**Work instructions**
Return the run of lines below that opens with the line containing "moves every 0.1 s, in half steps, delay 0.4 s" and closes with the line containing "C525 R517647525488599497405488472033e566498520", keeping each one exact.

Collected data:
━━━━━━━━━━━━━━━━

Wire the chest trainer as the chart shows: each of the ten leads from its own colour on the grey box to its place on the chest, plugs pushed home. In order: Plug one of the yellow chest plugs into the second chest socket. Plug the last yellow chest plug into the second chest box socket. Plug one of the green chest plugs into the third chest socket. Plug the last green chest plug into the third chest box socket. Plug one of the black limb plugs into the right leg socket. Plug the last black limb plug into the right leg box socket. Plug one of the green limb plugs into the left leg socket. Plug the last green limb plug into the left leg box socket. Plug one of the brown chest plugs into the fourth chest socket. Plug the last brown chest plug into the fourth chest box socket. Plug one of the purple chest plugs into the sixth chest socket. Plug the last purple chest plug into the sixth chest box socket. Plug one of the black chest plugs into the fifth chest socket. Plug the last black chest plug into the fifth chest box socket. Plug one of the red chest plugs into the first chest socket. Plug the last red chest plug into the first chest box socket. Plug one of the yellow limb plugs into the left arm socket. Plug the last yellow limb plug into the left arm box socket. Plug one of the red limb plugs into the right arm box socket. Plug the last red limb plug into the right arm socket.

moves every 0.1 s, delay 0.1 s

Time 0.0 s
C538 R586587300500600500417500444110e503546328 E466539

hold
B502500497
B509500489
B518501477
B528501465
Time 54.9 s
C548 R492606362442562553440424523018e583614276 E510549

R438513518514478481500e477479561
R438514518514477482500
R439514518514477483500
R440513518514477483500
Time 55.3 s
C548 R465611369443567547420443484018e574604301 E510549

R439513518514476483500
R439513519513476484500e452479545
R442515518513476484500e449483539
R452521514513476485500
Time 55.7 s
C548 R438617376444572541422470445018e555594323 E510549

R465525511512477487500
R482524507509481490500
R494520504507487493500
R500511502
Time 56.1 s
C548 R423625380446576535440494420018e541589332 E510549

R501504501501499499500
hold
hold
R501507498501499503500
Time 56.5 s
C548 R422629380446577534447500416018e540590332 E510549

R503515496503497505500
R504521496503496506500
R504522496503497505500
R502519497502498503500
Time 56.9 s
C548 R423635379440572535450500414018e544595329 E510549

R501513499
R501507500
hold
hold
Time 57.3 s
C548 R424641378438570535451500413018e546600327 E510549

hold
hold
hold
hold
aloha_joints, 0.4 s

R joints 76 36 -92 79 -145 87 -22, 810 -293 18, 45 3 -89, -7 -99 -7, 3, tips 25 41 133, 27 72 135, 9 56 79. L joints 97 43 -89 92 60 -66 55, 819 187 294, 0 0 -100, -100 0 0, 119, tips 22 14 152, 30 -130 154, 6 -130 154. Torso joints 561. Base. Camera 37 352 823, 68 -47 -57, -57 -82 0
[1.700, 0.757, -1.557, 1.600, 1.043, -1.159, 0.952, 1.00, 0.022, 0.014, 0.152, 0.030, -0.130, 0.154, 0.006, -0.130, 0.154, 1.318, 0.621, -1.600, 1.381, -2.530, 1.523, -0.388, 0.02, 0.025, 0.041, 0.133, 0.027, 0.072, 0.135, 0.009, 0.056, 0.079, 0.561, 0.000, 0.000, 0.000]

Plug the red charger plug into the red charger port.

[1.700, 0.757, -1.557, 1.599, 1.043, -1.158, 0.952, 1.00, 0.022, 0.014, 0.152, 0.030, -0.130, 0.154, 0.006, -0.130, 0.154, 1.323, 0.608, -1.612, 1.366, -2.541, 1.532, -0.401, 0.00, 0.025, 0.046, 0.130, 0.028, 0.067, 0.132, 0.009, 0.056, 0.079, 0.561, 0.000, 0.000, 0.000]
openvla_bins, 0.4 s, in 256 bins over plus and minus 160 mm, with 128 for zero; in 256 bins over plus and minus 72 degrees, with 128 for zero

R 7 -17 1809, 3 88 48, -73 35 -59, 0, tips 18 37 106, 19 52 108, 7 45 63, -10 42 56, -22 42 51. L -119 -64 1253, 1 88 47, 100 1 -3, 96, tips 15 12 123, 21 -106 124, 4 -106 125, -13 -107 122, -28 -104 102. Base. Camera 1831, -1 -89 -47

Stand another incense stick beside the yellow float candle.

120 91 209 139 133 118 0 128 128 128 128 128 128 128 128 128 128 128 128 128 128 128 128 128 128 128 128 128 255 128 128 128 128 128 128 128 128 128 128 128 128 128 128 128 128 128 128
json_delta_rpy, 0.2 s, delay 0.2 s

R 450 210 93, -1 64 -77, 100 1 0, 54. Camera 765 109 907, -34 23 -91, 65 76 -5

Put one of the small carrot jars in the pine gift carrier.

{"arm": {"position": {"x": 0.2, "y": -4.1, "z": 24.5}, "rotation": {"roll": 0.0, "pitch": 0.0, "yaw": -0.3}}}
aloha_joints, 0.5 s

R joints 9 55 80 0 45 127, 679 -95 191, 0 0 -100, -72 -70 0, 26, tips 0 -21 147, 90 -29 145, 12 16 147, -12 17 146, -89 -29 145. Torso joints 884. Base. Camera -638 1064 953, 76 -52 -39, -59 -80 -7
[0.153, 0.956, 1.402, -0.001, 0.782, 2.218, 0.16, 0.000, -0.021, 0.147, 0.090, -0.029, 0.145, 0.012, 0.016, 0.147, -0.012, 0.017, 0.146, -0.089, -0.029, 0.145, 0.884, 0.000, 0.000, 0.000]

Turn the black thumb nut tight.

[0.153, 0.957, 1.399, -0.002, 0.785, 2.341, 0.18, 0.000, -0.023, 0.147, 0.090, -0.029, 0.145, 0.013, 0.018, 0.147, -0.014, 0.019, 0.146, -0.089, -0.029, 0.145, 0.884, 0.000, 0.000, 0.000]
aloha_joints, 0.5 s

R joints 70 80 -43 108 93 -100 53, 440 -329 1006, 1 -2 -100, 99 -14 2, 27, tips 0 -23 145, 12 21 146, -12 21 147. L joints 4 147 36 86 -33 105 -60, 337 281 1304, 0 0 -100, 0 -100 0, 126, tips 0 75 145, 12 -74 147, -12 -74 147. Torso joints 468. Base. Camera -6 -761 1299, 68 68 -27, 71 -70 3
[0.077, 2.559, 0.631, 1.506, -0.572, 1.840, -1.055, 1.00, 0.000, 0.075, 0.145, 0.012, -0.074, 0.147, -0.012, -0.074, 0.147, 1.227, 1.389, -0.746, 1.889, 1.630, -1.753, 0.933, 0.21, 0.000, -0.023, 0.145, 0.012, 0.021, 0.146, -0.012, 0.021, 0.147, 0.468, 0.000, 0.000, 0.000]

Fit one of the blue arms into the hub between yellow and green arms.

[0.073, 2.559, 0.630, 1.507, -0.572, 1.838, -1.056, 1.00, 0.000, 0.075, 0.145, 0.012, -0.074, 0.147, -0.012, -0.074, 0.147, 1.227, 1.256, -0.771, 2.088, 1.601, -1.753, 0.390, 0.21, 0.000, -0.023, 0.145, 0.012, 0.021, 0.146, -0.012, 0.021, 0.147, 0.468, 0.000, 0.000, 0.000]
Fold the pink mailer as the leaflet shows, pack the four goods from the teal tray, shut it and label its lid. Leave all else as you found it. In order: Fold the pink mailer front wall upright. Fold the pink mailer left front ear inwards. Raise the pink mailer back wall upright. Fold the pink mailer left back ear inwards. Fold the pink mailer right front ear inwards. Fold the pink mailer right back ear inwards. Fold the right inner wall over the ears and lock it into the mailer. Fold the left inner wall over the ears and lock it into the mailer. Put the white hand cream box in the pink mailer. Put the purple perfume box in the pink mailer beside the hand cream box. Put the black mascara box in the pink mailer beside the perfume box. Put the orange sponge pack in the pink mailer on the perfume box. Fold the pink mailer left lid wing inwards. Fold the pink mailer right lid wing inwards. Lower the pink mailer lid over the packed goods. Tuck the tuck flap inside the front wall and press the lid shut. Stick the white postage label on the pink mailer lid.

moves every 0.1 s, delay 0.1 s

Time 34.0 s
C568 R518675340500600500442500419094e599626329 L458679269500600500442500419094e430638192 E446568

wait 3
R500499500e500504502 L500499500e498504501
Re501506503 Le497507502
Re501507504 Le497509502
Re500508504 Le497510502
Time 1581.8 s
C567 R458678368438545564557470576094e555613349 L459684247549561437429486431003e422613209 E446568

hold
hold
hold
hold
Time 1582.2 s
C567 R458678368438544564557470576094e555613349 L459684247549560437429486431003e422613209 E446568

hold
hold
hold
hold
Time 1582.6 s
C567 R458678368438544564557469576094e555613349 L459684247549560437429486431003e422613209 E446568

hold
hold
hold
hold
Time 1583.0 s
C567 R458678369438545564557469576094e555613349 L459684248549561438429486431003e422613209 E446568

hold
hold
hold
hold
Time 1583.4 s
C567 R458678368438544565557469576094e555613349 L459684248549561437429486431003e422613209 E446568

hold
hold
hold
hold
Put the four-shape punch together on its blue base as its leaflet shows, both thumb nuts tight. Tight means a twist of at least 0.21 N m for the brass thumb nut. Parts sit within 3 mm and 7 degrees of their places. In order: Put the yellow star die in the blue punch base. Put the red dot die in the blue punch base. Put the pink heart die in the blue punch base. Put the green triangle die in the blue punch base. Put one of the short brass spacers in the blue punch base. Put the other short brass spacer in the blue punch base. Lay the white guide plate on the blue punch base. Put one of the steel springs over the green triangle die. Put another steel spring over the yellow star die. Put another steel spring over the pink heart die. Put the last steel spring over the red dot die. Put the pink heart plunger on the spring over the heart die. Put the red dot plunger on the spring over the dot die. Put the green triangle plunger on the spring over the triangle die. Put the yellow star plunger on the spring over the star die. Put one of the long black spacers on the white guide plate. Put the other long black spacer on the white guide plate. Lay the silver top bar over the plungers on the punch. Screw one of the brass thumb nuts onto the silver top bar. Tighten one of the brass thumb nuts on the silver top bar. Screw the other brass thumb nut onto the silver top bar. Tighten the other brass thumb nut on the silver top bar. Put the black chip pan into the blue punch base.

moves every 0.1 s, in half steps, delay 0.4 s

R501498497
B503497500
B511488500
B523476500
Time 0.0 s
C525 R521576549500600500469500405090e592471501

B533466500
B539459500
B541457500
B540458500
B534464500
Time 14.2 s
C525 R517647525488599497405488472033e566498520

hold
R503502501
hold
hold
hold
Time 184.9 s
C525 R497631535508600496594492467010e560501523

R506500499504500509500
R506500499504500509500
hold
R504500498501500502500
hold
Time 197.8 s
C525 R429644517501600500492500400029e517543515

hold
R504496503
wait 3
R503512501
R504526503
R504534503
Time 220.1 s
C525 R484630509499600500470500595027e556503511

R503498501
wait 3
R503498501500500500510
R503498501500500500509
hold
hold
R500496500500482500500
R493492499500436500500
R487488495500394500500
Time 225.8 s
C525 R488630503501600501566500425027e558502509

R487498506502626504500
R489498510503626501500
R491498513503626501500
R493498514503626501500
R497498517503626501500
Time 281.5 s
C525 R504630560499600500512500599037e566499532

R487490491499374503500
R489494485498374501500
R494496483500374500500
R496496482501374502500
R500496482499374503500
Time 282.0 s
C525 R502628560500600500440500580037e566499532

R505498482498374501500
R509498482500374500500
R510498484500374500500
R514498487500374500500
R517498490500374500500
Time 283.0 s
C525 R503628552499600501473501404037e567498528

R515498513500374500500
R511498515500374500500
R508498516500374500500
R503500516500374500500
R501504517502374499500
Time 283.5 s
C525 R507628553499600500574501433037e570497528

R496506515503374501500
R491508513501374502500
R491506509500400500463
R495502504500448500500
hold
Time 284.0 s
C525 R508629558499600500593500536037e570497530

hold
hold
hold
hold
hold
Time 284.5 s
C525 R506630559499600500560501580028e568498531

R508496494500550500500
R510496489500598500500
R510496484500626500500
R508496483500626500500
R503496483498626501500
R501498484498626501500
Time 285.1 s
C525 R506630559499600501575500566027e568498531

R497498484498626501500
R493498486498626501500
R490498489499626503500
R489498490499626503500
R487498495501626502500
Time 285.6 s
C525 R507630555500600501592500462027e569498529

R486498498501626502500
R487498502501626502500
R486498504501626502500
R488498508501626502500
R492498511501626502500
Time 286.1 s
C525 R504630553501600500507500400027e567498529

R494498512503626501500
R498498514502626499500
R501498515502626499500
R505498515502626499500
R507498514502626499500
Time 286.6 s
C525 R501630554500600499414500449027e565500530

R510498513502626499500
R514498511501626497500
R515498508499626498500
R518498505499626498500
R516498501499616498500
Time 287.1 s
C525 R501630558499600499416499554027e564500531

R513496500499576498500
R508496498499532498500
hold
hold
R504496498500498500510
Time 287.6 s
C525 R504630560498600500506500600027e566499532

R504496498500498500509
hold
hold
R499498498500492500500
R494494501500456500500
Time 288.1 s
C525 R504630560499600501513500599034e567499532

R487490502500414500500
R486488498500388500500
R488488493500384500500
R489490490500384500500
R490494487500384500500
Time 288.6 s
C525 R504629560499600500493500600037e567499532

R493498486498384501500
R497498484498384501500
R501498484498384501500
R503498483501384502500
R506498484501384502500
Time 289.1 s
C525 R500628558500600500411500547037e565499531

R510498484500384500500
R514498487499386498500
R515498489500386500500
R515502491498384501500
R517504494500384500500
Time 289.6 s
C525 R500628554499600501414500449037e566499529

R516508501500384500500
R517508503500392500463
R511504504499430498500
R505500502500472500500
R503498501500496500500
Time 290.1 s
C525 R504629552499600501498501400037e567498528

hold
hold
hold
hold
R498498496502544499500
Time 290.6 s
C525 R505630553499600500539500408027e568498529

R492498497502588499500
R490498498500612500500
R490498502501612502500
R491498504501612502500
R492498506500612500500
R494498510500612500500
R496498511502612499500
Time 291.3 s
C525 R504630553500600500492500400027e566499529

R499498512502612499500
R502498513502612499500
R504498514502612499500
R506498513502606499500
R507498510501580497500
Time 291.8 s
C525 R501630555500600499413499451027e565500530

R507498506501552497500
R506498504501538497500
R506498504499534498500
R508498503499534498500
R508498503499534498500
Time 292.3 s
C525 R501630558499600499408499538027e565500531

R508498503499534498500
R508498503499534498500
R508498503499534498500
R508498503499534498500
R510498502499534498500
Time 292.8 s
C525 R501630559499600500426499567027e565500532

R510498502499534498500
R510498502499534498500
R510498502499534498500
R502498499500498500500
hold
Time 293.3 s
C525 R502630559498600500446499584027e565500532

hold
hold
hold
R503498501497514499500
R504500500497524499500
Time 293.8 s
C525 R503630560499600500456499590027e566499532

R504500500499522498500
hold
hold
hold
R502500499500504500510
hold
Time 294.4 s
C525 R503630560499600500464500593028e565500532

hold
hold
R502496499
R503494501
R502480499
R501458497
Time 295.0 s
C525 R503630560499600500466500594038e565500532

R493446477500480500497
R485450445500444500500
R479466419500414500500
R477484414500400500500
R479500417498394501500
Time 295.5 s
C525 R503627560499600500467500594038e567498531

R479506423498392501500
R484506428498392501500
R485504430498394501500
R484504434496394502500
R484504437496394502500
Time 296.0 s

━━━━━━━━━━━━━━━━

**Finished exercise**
moves every 0.1 s, in half steps, delay 0.4 s

R501498497
B503497500
B511488500
B523476500
Time 0.0 s
C525 R521576549500600500469500405090e592471501

B533466500
B539459500
B541457500
B540458500
B534464500
Time 14.2 s
C525 R517647525488599497405488472033e566498520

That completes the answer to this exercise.